For most operators, Pennebaker admits that high resolution seems unnecessary. “In general, our customers buy the sensors to know when a tank is about to overflow or pressures are getting out of range,” he says. “That can be achieved with less precise sensors. However, we know from experience that operators will find other ways to use the data if they have sufficient resolution.”
To illustrate, Pennebaker points to Trek AEC, a Kansas operator. Trek used wellhead pressure data to forecast and schedule chemical remediation and injection well filter changes. By watching small changes in beam pump stroke times, Pennebaker says, Trek can easily detect the pump-off time, allowing it to optimize its time clocks. In another case, a 20-millisecond change in a beam pump’s speed led Trek to investigate a well and identify iron sulfide being produced in the well fluids. This enabled treatment before the iron sulfide became a major issue.
Trek AEC’s use of the sensors extends to sensitive environmental areas. In nearly every case where sensors were installed and early warnings heeded, the operator says potential clean-up costs would have exceeded the cost of the sensors.
Sensorfield has deployed its sensors in California, Texas, Oklahoma and Kansas. They endure extreme temperatures and consume so little power that their tiny built-in solar cells work even in shady locations or areas with long, cloudy winters, Pennebaker assures. He says the sensors even have survived hurricanes.
“They have the occasional problem. One time, a cow chewed off a cable,” Pennebaker allows. “However, when a sensor breaks, we detect it and let the operator know. Then we pack up a replacement and overnight it to the operator with no questions asked. Alternately, our larger customers carry extra sensors in their trucks so their pumpers can swap out or add sensors anywhere.”
Pressure Control Equipment
High-pressure managed pressure drilling (MPD) is becoming increasingly important in the Permian Basin, says Charlie Orbell, a 35-year drilling industry veteran who now serves as president of ADS Services LLC.
“As operators move into the Delaware Basin and drill deeper wells, they are encountering higher pressures. Because of interference from nearby completions, they also are seeing pressure profiles that differ from what they expect. MPD allows operators to adapt to pressure changes quickly, so it is becoming more common,” Orbell says.
To provide the equipment needed to enable high-pressure MPD, Orbell and Black Bay Energy Capital created ADS Services by recapitalizing Air Drilling Solutions, a Permian Basin company Orbell notes had long provided low-pressure MPD equipment.

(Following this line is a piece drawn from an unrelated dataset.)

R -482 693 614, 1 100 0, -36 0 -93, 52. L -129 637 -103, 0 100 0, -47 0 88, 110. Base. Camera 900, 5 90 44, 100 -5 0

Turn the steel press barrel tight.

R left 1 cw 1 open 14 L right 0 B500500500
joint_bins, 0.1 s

“The company has an experienced, loyal workforce that has a great safety record and a name for providing reliable equipment,” Orbell praises. “Its focus on safety and strong customer relationships make Air Drilling Solutions a great foundation to build on.”

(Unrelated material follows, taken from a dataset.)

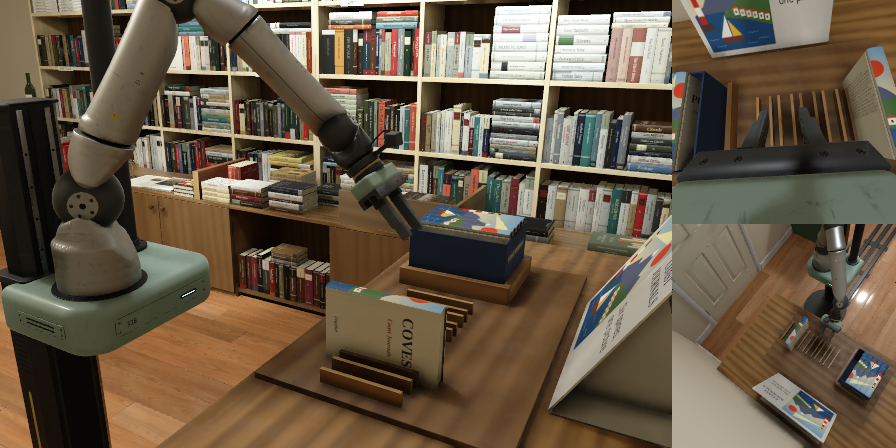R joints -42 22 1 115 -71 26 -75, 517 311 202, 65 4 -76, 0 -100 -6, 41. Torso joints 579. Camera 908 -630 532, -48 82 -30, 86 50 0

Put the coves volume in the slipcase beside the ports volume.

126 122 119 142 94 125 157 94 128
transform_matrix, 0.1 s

By expanding into high-pressure MPD and pressure control equipment, Orbell says ADS hopes to double in size. “We recapitalized in June, but we already have deployed equipment on three rigs in the Delaware Basin,” he reports.
Orbell says the company is using top-of-the-line, high-pressure rotating heads made in the United States and certified to API 16 RCD. “These heads use a modern design,” he praises. “Recognizing that traditional designs are extremely complex, the engineers started with a blank sheet of paper. They looked for ways to simplify the design and make it as easy as possible for field hands to maintain and operate.”
While it may eventually expand into other basins, Orbell says ADS is moderating its growth to ensure it properly trains its employees. “We are big believers in taking the time to find the right people and promoting from within,” he comments. “That will help us keep the culture of safety and service that has made our predecessor so successful.”